Yeah, I guess you would be typing at a keyboard, attached to a typewriter. Then you'd need to take the piece of paper
out of it, fold it up and mail it to someone who would then pin it to a bulletin board so anyone who walked by could read it, laugh and keep walking.

You really should take a moment to look up some of the things NASA has contributed to your life. You might be a bit surprised, it's not all spaceships and aliens or over your head math.

Posted by: jim | Feb 1, 2008 5:30:10 PM

Right on, Bob. Our race has long been a slave to its own egotism. We pretend that we're the Chosen Ones in this Universe. Well, that's whistling in the dark. We're a scared little people, only just now coming to grips with the fact that we're capable of much more than we've contributed, but our knees knock with fear that we might actually not be alone in this cold, dark place.
Who's to say what the universal code is, that indefinable combination of electromagnetic pulses that will serve to define us as a member of the Galactic, or Universal Brotherhood? What we lack is humility and we'd better gain it before it's too late.

Posted by: Andy | Feb 1, 2008 8:43:53 PM

Whether or not the signal ever reaches a civilization with the right tools to decode it is something we'll never live to know. But the whole point was probably just to get people to start talking about NASA and space again. And looking at these posts, well, didn't they succeed?

Posted by: elisa | Feb 2, 2008 3:39:27 AM

"Can I have my taxpayer money back? After all, I put in the hard work you government leeches. NASA is a colossal waste of money."

Compared to military budget it are a few drops on a hot plate

Posted by: WDJ | Feb 2, 2008 5:55:28 AM

mneedes,

I guess you don't really follow the ways of government that much. NASA spends less than one half of one percent of the money spent by Uncle Sam. Compared with the big agencies and departments this is really a small drop in a very large bucket. In terms of Return on Investment it's a really good investment.

Posted by: Andy Clark | Feb 2, 2008 10:29:23 AM

Hey folks -- doesn't hurt to try !!

Posted by: Pat | Feb 2, 2008 10:52:12 AM

mneedes,

No, you can't have your money back. NASA is going to use it for research into why there are so many morons who think the government has to ask their permission for every little program to which they want to devote funds.
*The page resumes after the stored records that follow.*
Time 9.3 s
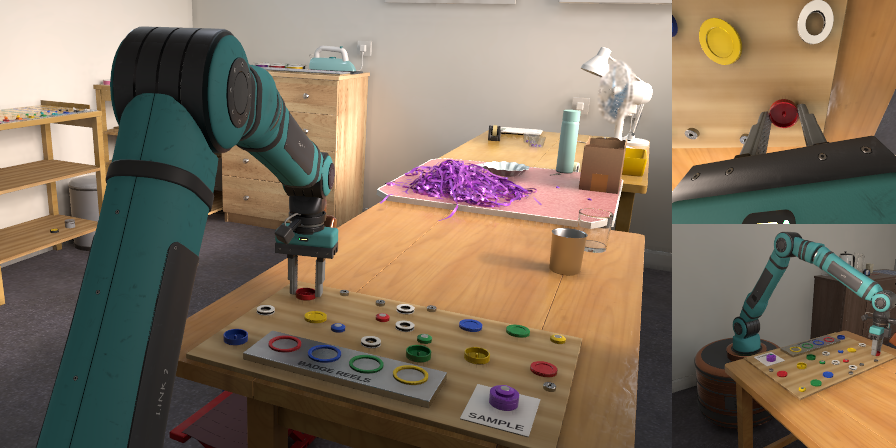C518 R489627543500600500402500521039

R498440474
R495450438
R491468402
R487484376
It's called REPRESENTATIVE GOVERNMENT. If you don't like it, you are welcome to move to Saudi Arabia, where they don't a democracy. Of course, over there if you bitch about how they spend what you think is your money, they just throw you in jail.

Posted by: Bob | Feb 2, 2008 7:52:13 PM

My problem is that that particular song isn't very on key. John was sort of going for a certain feel, and was perhaps under the influence of various substances. I just don't want the aliens to hear it and say, "Well, that kind of sucked." Ya know?